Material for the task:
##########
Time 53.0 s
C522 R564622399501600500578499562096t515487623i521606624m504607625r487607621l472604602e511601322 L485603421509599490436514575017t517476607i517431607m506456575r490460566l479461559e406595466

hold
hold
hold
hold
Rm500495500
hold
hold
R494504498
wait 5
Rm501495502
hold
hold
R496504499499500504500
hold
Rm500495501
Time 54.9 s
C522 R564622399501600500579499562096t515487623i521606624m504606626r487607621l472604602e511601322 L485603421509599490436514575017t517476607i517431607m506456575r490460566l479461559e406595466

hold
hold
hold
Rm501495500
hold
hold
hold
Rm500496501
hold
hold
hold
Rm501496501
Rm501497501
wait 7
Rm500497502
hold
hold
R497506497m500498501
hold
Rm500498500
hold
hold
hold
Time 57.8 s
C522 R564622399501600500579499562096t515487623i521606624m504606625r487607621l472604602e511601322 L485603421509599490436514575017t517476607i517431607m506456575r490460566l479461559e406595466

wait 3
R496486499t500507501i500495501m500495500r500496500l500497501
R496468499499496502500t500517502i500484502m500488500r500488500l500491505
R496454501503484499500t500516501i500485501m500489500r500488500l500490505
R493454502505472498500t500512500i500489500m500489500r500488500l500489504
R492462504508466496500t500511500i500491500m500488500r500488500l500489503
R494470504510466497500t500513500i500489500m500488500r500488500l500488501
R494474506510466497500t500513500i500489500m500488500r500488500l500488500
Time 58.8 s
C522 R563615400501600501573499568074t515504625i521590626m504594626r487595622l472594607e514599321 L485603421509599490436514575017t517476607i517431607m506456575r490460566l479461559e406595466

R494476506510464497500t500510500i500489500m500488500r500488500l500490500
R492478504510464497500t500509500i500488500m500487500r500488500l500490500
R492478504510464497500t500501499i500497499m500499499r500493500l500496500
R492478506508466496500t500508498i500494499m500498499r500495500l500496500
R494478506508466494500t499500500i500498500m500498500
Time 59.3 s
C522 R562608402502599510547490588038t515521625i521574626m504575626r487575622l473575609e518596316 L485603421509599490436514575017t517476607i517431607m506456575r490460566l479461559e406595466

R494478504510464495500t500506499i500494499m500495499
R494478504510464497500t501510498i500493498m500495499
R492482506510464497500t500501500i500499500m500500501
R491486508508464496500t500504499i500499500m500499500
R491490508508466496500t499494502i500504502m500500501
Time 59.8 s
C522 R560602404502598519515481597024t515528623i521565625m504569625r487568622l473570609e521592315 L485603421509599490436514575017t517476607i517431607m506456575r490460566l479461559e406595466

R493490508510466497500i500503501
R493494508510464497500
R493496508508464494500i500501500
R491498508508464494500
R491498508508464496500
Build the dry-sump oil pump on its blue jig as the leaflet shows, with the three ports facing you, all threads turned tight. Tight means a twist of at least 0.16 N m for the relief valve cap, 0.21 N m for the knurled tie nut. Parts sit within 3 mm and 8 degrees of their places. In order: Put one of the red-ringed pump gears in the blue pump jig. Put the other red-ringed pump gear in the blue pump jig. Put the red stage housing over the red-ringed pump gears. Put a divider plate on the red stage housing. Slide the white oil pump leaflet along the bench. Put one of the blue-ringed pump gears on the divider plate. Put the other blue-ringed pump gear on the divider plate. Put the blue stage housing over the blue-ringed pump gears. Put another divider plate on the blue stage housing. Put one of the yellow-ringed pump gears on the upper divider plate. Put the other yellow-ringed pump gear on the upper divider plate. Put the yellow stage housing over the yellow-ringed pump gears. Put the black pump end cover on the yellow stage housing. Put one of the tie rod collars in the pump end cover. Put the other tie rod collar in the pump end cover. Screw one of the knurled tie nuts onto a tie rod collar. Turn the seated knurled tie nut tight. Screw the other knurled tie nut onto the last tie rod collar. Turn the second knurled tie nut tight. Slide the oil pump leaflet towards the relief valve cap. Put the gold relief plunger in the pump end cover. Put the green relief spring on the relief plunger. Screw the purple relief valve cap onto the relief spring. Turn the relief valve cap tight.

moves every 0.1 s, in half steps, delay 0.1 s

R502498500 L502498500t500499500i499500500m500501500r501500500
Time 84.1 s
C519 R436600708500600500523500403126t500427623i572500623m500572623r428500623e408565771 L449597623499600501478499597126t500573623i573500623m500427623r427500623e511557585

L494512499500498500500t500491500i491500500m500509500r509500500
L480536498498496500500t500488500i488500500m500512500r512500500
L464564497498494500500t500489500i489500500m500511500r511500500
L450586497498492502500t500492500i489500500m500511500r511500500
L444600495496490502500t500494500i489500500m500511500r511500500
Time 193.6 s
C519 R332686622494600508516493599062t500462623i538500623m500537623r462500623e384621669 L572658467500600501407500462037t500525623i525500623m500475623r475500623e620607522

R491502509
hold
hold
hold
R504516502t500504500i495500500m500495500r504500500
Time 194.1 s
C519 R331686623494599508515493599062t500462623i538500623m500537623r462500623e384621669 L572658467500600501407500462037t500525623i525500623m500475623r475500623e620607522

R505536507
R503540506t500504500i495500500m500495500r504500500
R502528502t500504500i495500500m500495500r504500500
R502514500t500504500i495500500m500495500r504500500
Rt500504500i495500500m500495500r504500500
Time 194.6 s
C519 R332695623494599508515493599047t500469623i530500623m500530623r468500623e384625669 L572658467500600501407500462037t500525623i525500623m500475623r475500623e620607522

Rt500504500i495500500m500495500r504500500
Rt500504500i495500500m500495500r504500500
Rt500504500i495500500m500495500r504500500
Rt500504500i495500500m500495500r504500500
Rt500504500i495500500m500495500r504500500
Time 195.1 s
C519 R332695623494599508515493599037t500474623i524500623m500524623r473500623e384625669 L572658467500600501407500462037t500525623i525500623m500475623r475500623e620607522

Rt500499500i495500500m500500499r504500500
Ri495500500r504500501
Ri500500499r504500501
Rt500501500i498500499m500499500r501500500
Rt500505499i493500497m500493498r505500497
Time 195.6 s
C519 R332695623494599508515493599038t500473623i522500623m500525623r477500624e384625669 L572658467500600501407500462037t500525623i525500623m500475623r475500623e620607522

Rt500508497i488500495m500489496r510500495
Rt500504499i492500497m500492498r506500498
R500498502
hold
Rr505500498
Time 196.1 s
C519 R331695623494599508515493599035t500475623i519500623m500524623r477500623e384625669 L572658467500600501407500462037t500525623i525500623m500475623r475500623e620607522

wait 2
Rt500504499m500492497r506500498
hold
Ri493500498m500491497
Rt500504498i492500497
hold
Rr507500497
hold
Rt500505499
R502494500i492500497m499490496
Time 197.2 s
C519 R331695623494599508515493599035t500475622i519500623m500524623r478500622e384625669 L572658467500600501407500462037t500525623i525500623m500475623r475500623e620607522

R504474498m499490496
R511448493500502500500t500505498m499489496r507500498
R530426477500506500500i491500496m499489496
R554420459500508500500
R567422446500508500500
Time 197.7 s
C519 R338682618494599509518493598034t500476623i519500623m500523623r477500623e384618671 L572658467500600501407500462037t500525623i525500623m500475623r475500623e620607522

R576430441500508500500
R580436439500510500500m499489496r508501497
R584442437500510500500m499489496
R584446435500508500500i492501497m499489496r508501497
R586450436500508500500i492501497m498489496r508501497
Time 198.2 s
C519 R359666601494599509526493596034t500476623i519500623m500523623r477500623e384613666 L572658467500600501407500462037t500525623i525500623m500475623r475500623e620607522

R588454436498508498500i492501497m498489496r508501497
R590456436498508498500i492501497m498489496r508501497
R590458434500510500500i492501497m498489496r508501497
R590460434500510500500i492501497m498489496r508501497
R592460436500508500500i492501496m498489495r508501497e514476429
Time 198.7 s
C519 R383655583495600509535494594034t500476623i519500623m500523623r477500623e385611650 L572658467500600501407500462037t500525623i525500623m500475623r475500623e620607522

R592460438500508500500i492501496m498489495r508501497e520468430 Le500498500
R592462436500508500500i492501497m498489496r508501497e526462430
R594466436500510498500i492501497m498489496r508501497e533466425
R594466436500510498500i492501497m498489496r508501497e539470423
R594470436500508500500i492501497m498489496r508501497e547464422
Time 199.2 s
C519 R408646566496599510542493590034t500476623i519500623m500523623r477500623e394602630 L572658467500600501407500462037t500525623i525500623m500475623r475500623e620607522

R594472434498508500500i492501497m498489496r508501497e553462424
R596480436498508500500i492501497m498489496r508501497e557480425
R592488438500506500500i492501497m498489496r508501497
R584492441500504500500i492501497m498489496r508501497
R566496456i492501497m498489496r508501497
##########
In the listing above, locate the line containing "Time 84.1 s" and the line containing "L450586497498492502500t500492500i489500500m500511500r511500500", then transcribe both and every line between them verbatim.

Time 84.1 s
C519 R436600708500600500523500403126t500427623i572500623m500572623r428500623e408565771 L449597623499600501478499597126t500573623i573500623m500427623r427500623e511557585

L494512499500498500500t500491500i491500500m500509500r509500500
L480536498498496500500t500488500i488500500m500512500r512500500
L464564497498494500500t500489500i489500500m500511500r511500500
L450586497498492502500t500492500i489500500m500511500r511500500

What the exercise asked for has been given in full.